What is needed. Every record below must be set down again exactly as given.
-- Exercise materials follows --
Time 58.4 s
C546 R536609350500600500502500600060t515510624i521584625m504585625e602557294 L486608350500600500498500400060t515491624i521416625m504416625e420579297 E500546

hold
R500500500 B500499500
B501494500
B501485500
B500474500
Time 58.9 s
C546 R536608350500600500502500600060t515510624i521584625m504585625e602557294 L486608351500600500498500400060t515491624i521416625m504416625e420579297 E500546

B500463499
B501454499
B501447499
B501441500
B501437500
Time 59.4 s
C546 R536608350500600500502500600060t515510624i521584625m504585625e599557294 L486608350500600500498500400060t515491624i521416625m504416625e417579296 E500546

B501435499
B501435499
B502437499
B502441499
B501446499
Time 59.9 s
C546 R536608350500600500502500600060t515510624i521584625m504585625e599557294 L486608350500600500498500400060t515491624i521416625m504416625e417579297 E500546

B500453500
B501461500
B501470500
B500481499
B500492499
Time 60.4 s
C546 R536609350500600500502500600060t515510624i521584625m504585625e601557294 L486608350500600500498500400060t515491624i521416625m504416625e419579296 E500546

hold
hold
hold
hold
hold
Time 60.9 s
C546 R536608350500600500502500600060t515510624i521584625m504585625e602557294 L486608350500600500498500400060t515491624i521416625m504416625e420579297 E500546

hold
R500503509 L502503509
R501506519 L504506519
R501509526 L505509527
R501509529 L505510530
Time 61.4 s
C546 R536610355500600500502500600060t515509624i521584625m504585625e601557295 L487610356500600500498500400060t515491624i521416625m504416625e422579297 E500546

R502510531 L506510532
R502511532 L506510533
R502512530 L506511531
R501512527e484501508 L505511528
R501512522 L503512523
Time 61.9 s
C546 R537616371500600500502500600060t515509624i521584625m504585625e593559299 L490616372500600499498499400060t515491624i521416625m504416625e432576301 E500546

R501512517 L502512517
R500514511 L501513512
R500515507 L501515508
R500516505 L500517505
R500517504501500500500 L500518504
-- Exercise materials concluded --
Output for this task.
Time 58.4 s
C546 R536609350500600500502500600060t515510624i521584625m504585625e602557294 L486608350500600500498500400060t515491624i521416625m504416625e420579297 E500546

hold
R500500500 B500499500
B501494500
B501485500
B500474500
Time 58.9 s
C546 R536608350500600500502500600060t515510624i521584625m504585625e602557294 L486608351500600500498500400060t515491624i521416625m504416625e420579297 E500546

B500463499
B501454499
B501447499
B501441500
B501437500
Time 59.4 s
C546 R536608350500600500502500600060t515510624i521584625m504585625e599557294 L486608350500600500498500400060t515491624i521416625m504416625e417579296 E500546

B501435499
B501435499
B502437499
B502441499
B501446499
Time 59.9 s
C546 R536608350500600500502500600060t515510624i521584625m504585625e599557294 L486608350500600500498500400060t515491624i521416625m504416625e417579297 E500546

B500453500
B501461500
B501470500
B500481499
B500492499
Time 60.4 s
C546 R536609350500600500502500600060t515510624i521584625m504585625e601557294 L486608350500600500498500400060t515491624i521416625m504416625e419579296 E500546

hold
hold
hold
hold
hold
Time 60.9 s
C546 R536608350500600500502500600060t515510624i521584625m504585625e602557294 L486608350500600500498500400060t515491624i521416625m504416625e420579297 E500546

hold
R500503509 L502503509
R501506519 L504506519
R501509526 L505509527
R501509529 L505510530
Time 61.4 s
C546 R536610355500600500502500600060t515509624i521584625m504585625e601557295 L487610356500600500498500400060t515491624i521416625m504416625e422579297 E500546

R502510531 L506510532
R502511532 L506510533
R502512530 L506511531
R501512527e484501508 L505511528
R501512522 L503512523
Time 61.9 s
C546 R537616371500600500502500600060t515509624i521584625m504585625e593559299 L490616372500600499498499400060t515491624i521416625m504416625e432576301 E500546

R501512517 L502512517
R500514511 L501513512
R500515507 L501515508
R500516505 L500517505
R500517504501500500500 L500518504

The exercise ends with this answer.